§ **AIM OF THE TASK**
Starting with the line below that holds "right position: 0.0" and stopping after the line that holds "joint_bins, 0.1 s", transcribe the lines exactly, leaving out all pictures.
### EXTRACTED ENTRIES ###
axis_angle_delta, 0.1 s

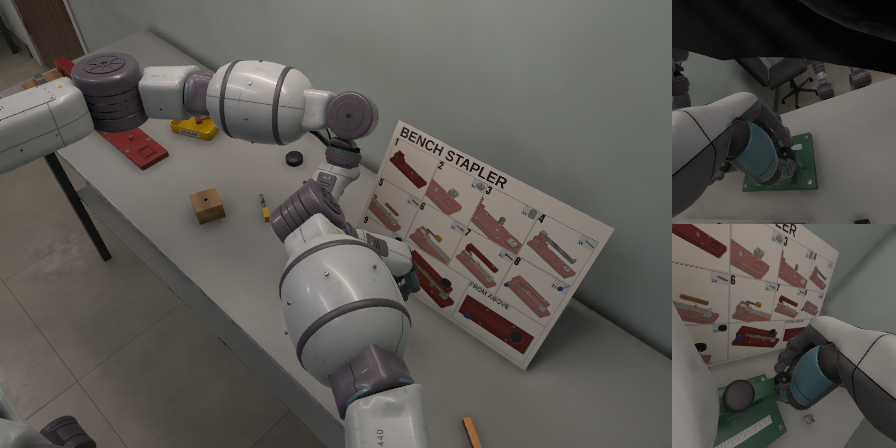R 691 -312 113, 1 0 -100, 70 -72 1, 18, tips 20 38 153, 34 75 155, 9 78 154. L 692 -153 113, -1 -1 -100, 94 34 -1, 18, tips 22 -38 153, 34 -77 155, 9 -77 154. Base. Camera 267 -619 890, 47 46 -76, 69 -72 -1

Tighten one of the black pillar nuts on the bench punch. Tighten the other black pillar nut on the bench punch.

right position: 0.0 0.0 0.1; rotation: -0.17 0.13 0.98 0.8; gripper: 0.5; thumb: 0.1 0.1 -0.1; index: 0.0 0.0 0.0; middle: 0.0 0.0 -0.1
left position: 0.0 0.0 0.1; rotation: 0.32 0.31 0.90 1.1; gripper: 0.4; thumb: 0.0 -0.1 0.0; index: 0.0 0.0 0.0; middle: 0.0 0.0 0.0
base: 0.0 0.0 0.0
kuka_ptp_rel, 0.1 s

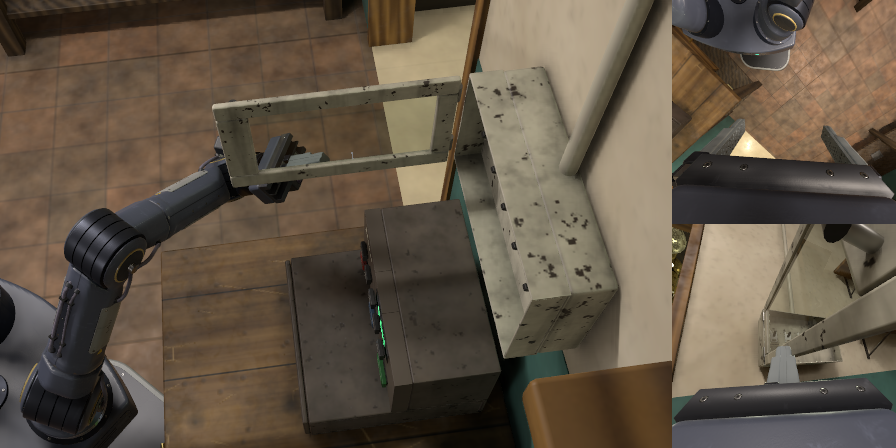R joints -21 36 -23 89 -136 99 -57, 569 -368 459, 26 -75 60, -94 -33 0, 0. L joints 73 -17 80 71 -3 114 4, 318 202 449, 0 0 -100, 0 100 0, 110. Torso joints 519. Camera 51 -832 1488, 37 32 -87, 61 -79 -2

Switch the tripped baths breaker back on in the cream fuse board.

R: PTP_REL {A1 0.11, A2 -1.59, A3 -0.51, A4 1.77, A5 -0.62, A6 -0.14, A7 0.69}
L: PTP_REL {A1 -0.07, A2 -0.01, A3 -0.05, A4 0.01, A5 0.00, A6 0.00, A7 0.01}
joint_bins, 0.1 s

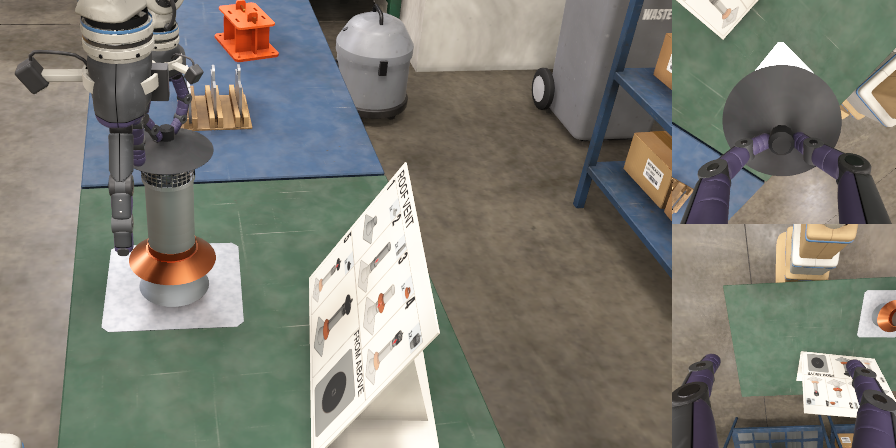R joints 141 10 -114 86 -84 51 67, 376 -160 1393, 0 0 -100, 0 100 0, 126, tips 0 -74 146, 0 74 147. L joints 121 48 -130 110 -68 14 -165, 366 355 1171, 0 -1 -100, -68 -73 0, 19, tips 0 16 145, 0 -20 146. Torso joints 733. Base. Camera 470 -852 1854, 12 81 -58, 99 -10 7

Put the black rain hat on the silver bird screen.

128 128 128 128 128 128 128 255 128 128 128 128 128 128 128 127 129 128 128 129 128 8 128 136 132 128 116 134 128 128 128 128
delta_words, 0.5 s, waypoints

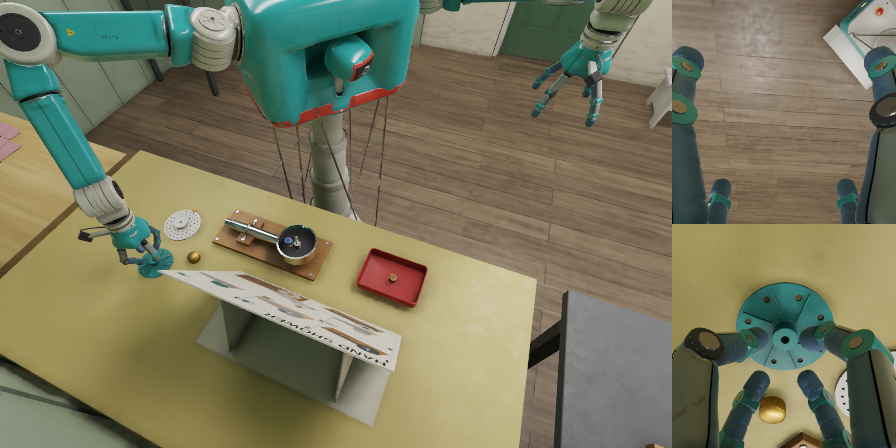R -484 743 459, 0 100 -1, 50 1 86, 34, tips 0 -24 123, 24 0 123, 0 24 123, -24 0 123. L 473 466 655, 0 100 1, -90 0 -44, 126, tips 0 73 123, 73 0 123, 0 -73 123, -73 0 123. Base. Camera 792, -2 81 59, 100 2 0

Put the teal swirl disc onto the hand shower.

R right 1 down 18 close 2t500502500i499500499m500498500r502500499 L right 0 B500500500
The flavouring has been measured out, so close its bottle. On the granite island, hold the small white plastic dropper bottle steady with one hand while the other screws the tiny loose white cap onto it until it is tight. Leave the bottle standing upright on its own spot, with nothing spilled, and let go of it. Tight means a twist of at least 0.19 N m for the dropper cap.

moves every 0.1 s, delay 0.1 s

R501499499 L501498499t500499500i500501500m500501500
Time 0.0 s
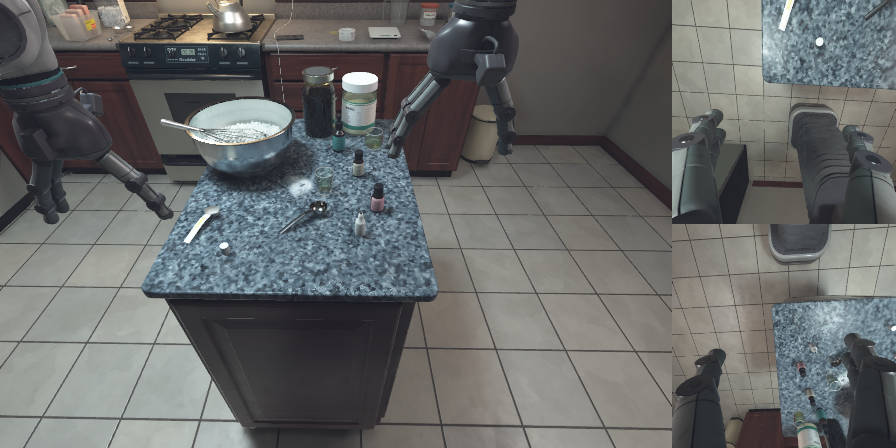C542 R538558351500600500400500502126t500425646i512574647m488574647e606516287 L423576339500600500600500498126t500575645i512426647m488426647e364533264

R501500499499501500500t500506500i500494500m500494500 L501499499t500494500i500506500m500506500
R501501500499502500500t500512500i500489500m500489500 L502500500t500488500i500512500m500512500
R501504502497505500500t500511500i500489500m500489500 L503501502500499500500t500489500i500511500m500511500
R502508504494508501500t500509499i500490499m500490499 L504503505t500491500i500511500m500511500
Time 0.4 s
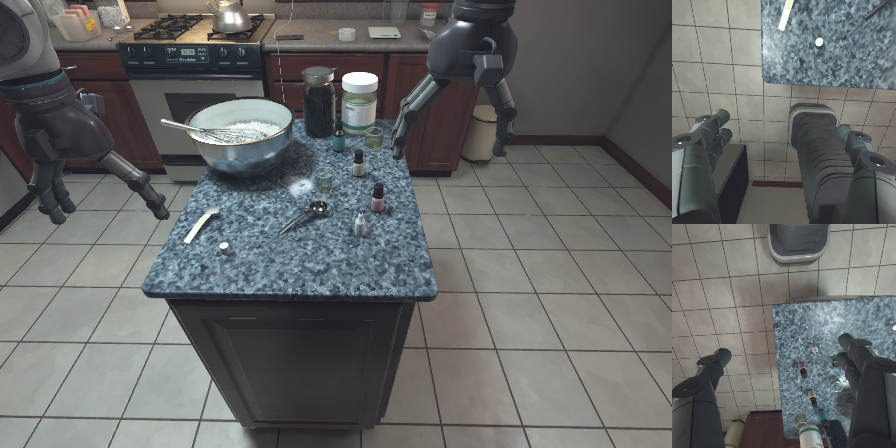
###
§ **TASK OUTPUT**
right position: 0.0 0.0 0.1; rotation: -0.17 0.13 0.98 0.8; gripper: 0.5; thumb: 0.1 0.1 -0.1; index: 0.0 0.0 0.0; middle: 0.0 0.0 -0.1
left position: 0.0 0.0 0.1; rotation: 0.32 0.31 0.90 1.1; gripper: 0.4; thumb: 0.0 -0.1 0.0; index: 0.0 0.0 0.0; middle: 0.0 0.0 0.0
base: 0.0 0.0 0.0
kuka_ptp_rel, 0.1 s

R joints -21 36 -23 89 -136 99 -57, 569 -368 459, 26 -75 60, -94 -33 0, 0. L joints 73 -17 80 71 -3 114 4, 318 202 449, 0 0 -100, 0 100 0, 110. Torso joints 519. Camera 51 -832 1488, 37 32 -87, 61 -79 -2

Switch the tripped baths breaker back on in the cream fuse board.

R: PTP_REL {A1 0.11, A2 -1.59, A3 -0.51, A4 1.77, A5 -0.62, A6 -0.14, A7 0.69}
L: PTP_REL {A1 -0.07, A2 -0.01, A3 -0.05, A4 0.01, A5 0.00, A6 0.00, A7 0.01}
joint_bins, 0.1 s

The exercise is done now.